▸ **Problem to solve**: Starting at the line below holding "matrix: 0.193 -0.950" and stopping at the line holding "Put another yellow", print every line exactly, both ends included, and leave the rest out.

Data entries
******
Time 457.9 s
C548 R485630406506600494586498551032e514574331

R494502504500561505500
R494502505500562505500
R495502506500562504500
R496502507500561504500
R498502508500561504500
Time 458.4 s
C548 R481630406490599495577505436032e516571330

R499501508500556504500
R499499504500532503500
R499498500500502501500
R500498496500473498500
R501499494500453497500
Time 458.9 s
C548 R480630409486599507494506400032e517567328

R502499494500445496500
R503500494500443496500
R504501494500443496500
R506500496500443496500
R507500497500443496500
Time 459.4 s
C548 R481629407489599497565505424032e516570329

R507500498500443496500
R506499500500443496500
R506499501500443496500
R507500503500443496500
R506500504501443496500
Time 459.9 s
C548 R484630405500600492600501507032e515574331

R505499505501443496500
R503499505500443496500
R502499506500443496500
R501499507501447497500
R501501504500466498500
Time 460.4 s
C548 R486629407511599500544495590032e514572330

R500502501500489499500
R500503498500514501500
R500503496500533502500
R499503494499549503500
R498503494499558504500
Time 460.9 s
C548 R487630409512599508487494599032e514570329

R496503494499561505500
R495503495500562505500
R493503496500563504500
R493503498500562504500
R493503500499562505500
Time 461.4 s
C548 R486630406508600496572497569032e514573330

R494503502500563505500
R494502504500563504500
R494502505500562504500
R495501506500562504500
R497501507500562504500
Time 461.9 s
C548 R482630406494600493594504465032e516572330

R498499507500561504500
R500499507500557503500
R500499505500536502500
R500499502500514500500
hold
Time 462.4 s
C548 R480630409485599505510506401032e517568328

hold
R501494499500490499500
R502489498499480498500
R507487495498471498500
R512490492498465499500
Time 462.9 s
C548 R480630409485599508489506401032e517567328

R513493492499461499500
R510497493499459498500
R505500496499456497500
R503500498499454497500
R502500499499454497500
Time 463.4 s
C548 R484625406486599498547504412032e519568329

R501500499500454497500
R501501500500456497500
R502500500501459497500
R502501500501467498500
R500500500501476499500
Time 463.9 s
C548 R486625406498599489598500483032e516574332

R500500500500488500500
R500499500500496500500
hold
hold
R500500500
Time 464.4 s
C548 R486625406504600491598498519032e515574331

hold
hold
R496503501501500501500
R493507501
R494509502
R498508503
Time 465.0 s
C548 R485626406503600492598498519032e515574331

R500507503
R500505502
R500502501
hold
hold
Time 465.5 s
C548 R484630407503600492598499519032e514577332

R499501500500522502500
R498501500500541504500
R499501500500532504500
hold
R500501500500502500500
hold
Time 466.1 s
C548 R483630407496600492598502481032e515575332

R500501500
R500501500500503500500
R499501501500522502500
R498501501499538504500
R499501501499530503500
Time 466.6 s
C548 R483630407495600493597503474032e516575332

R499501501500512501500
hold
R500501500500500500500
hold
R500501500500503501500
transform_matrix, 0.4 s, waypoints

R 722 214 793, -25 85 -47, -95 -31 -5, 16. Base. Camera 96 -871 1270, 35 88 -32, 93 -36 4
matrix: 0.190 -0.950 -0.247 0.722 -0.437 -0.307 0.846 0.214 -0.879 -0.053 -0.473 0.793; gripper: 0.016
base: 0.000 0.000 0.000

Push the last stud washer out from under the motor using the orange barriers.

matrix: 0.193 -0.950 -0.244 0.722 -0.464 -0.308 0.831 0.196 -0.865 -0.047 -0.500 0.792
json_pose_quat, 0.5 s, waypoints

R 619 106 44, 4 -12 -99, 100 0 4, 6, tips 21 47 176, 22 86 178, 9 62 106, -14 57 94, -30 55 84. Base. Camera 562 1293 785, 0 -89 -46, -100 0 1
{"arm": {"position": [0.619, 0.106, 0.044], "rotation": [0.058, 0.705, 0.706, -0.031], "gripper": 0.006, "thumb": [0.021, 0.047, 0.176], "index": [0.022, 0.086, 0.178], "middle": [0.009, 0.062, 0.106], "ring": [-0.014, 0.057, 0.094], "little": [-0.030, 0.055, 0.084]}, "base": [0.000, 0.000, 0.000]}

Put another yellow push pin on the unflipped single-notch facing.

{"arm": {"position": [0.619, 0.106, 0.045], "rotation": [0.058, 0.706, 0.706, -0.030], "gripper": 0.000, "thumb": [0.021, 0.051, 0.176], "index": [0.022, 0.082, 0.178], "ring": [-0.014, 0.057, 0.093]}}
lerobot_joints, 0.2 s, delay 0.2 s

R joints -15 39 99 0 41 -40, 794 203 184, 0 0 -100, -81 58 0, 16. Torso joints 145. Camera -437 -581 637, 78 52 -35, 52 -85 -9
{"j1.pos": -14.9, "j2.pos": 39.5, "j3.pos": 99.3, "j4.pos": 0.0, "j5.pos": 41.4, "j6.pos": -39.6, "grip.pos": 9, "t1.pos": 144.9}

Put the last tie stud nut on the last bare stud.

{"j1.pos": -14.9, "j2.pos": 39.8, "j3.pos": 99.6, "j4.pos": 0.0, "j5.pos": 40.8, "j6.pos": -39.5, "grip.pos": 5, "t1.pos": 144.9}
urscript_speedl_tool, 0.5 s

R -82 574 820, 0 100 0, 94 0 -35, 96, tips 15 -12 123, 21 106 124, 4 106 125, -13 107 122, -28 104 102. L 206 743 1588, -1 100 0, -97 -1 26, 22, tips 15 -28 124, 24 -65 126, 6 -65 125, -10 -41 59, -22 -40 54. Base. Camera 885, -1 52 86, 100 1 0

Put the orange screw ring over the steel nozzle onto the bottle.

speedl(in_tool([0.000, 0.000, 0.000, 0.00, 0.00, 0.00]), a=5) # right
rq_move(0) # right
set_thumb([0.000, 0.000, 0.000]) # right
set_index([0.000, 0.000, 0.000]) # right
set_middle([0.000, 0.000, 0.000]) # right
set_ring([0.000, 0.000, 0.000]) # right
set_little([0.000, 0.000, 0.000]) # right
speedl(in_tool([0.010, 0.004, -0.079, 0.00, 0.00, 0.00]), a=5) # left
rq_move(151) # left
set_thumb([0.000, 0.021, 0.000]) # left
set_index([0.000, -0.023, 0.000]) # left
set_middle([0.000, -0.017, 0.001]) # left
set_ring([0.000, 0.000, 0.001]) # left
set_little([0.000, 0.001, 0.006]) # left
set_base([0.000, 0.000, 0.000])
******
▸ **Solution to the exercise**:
matrix: 0.193 -0.950 -0.244 0.722 -0.464 -0.308 0.831 0.196 -0.865 -0.047 -0.500 0.792
json_pose_quat, 0.5 s, waypoints

R 619 106 44, 4 -12 -99, 100 0 4, 6, tips 21 47 176, 22 86 178, 9 62 106, -14 57 94, -30 55 84. Base. Camera 562 1293 785, 0 -89 -46, -100 0 1
{"arm": {"position": [0.619, 0.106, 0.044], "rotation": [0.058, 0.705, 0.706, -0.031], "gripper": 0.006, "thumb": [0.021, 0.047, 0.176], "index": [0.022, 0.086, 0.178], "middle": [0.009, 0.062, 0.106], "ring": [-0.014, 0.057, 0.094], "little": [-0.030, 0.055, 0.084]}, "base": [0.000, 0.000, 0.000]}

Put another yellow push pin on the unflipped single-notch facing.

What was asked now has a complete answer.